When my apartment burned down, I called my parents for help. My mom’s only response was, “Not our problem. Should’ve been more careful.”

PART 2

I followed Investigator Reyes to a police cruiser beneath a streetlamp, where he let me sit in the backseat with the door open while paramedics checked my breathing. The oxygen mask smelled like plastic and smoke. Every breath burned my lungs.

“Claire,” Reyes said, crouching to meet my eyes, “I need you to think carefully. Did your mother know you were going to be out tonight?”

I nodded slowly.

That morning, I had posted an Instagram photo from the airport. I was supposed to fly to San Diego for a work conference. Weather canceled the flight, and I came home early. I had told no one except my coworker, Jasmine.

“She may have thought I was gone,” I said.

Reyes exchanged a look with a nearby officer.

“What happened with the inheritance?” he asked.

I nearly laughed. Even covered in soot outside my ruined home, it still came back to money.

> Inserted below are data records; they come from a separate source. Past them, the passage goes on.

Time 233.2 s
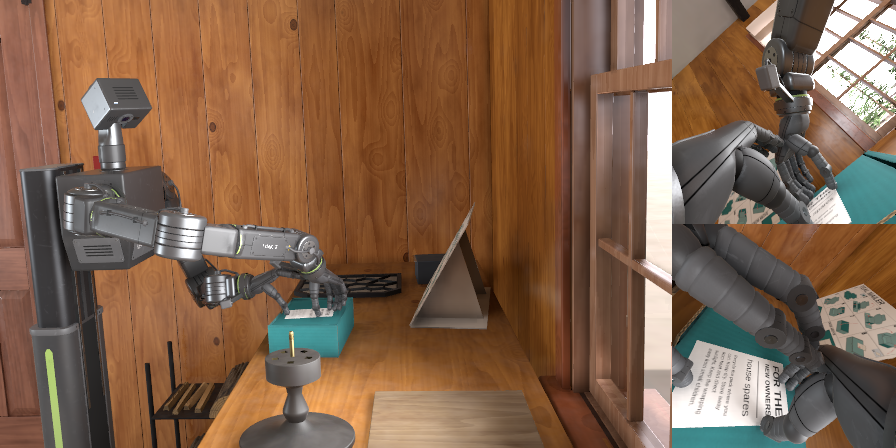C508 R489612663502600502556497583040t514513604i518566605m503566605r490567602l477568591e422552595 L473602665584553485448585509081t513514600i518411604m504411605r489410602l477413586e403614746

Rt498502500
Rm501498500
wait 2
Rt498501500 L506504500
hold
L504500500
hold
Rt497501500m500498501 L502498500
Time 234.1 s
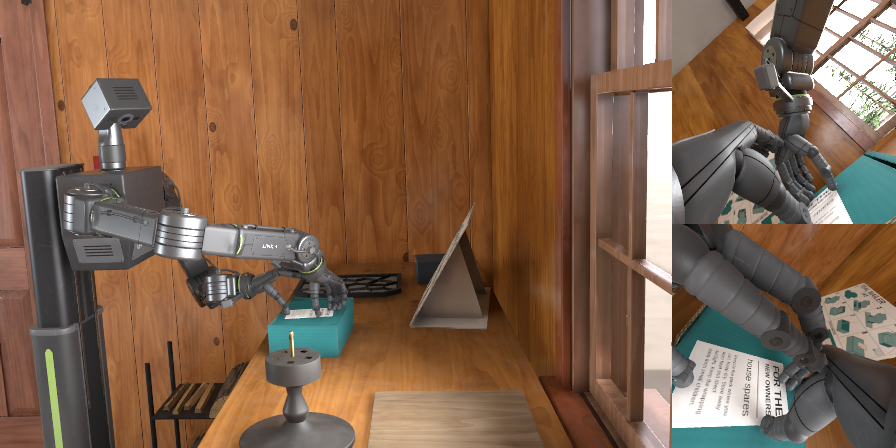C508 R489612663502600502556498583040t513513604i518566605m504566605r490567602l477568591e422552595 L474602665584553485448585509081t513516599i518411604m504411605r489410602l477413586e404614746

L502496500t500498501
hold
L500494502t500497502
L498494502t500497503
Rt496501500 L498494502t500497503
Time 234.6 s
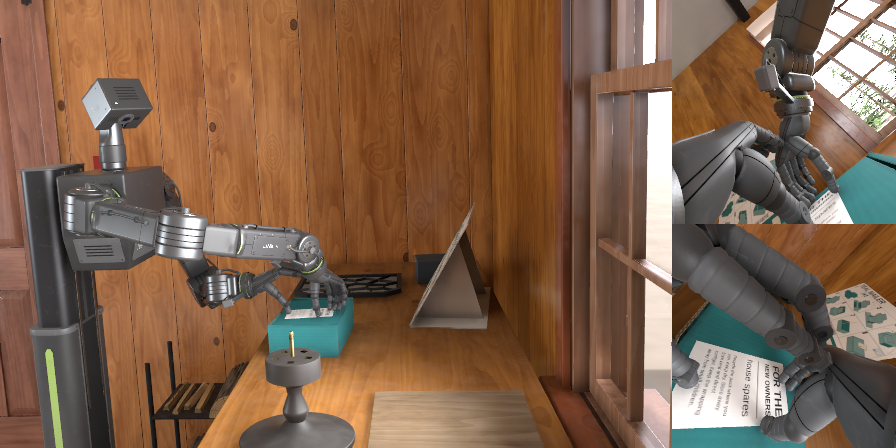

“My grandmother, Evelyn Whitman, died in March,” I said. “She left me her house in Ashland and about $180,000 from a retirement account. My parents said it was unfair because Miles has two kids and debt. But Grandma raised me half the time. She knew what they were like.”

“What were they like?”

I stared at my destroyed building. “They treated love like a bill. If I didn’t pay it exactly the way they wanted, they cut me off.”

Reyes nodded and wrote it down.

Then another officer approached with a second evidence bag. Inside was a warped red gas can nozzle.

“We found accelerant traces near the kitchen doorway and outside the bedroom,” Reyes said. “The fire started in two separate locations.”

I gripped the edge of the seat. “Someone set it?”

“That is what it looks like.”

A cold numbness spread through me. It was worse than fear. Fear moved. This sat like stone in my chest.

“My cat,” I said suddenly.

Reyes looked up. “You had a pet inside?”

“Oliver. Orange tabby. He hides under the bed when he’s scared.”

The officer looked away.

I did not need him to say it.

For a moment, everything blurred. The ambulance lights stretched into red ribbons. My apartment had held my clothes, laptop, my grandmother’s letters, old photos, and every dull little proof that I had built a life without my parents.

But Oliver had been alive.

And someone had left him locked inside a burning room.

My phone buzzed in my hand.

A text from Miles.

Mom says stop accusing people. You’re embarrassing the family.

I had not accused anyone yet.

I slowly turned the screen toward Investigator Reyes.

He read it.

His expression shifted.

“Claire,” he said, “do not respond. Do not warn them. Do you have somewhere safe to stay tonight?”

I looked down at the evidence bag holding the key.

Then another message appeared.

This one was from my mother.

Insurance fraud is a crime. Think carefully before you lie.

My chest went ice-cold.

Because I had never mentioned insurance.